A pesar del avance de la investigación judicial que involucra al jefe de Gabinete, Manuel Adorni, por presunto enriquecimiento ilícito, el presidente Javier Milei ratificó su respaldo político y descartó por completo una eventual remoción del funcionario, en medio de un creciente malestar puertas adentro del oficialismo.
La decisión presidencial se mantiene firme incluso luego de la declaración del contratista Matías Tobar, quien aseguró ante la Justicia que Adorni habría abonado unos 245 mil dólares en efectivo para refaccionar una propiedad ubicada en el country Indio Cuá. La acusación generó fuerte impacto dentro del Gabinete, no sólo por la magnitud de la cifra mencionada, sino también por el efecto político que el caso provoca sobre el discurso libertario centrado en la transparencia y la lucha contra la corrupción.
Según trascendió, distintos sectores del oficialismo consideran que el funcionario debería dar un paso al costado hasta aclarar su situación judicial. Sin embargo, esas voces se mantienen en reserva y evitan expresarse públicamente.
El principal motivo, aseguran desde el entorno gubernamental, es el fuerte alineamiento que exige Milei dentro de su estructura política y la escasa disposición de ministros y dirigentes a cuestionar decisiones del Presidente.
En la intimidad del poder, Milei sostiene que las acusaciones contra Adorni responden a una operación política, judicial y mediática articulada para golpear a uno de sus colaboradores más cercanos. Bajo esa lógica, desplazarlo implicaría convalidar una estrategia que, entienden en Casa Rosada, podría repetirse contra otros integrantes del núcleo duro libertario.

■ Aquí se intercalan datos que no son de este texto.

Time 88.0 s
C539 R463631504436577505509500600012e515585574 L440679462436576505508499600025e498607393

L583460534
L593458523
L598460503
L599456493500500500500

Las señales de respaldo fueron explícitas. Este martes, el Presidente compartió una actividad oficial con Adorni en Casa Rosada y confirmó además su participación en la próxima reunión de Gabinete, despejando cualquier especulación sobre una eventual salida.
El rol de Karina Milei también aparece como determinante. Desde el círculo presidencial insisten en la necesidad de blindar políticamente a los funcionarios de mayor confianza y evitar gestos que puedan interpretarse como concesiones ante la presión externa.
La postura contrasta con otros casos recientes dentro de la administración nacional. La salida del exsecretario coordinador de Infraestructura, Carlos Frugoni, tras cuestionamientos patrimoniales, dejó en evidencia que no todos los funcionarios reciben el mismo nivel de respaldo político.
Mientras la investigación judicial continúa y crecen las repercusiones políticas, el futuro de Adorni parece depender exclusivamente de una decisión presidencial que, por ahora, no muestra fisuras.